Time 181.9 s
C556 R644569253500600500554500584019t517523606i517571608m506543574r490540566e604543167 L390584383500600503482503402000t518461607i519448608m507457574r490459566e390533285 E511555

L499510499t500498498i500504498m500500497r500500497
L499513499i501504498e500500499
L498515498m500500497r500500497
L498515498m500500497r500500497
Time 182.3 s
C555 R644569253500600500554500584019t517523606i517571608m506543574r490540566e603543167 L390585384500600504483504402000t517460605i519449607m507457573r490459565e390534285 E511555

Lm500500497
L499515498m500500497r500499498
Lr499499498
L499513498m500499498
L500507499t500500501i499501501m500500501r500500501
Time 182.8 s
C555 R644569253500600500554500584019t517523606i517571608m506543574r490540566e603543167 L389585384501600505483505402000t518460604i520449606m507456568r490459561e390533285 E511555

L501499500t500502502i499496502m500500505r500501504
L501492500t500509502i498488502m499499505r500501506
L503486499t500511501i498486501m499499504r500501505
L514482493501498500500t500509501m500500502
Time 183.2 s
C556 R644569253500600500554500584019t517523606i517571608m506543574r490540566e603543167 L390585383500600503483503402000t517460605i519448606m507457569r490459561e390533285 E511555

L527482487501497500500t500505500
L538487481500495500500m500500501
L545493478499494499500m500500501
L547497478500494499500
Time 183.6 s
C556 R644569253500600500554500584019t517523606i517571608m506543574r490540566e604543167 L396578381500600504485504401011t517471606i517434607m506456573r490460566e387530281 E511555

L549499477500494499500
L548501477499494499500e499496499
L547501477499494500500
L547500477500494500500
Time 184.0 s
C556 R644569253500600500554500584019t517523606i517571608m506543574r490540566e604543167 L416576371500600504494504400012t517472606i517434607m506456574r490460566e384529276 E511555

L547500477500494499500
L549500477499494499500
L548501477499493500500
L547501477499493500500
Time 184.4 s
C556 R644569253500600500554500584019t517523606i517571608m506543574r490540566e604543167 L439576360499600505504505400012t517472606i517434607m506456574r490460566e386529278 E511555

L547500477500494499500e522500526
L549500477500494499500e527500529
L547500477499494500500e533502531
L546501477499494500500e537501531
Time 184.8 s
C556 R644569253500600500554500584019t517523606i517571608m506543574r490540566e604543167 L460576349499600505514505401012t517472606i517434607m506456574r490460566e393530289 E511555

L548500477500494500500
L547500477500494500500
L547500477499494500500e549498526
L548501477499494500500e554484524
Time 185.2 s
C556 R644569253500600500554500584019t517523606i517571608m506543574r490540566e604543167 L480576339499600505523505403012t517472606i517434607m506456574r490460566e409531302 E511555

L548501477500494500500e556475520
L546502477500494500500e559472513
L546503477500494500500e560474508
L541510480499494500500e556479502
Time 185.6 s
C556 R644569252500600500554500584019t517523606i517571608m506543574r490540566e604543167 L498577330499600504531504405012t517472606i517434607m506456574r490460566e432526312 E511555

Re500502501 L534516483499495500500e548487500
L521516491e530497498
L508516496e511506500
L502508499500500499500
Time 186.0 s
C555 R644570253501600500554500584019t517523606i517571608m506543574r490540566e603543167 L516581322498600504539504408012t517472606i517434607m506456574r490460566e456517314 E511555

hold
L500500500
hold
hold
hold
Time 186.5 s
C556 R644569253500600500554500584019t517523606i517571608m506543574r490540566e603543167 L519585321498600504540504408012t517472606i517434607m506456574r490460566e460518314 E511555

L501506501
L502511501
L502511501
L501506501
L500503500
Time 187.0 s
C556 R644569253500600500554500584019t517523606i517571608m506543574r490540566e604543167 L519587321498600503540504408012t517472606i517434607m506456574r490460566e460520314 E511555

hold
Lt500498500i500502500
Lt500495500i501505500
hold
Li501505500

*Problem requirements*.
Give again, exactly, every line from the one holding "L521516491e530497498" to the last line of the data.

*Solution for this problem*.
L521516491e530497498
L508516496e511506500
L502508499500500499500
Time 186.0 s
C555 R644570253501600500554500584019t517523606i517571608m506543574r490540566e603543167 L516581322498600504539504408012t517472606i517434607m506456574r490460566e456517314 E511555

hold
L500500500
hold
hold
hold
Time 186.5 s
C556 R644569253500600500554500584019t517523606i517571608m506543574r490540566e603543167 L519585321498600504540504408012t517472606i517434607m506456574r490460566e460518314 E511555

L501506501
L502511501
L502511501
L501506501
L500503500
Time 187.0 s
C556 R644569253500600500554500584019t517523606i517571608m506543574r490540566e604543167 L519587321498600503540504408012t517472606i517434607m506456574r490460566e460520314 E511555

hold
Lt500498500i500502500
Lt500495500i501505500
hold
Li501505500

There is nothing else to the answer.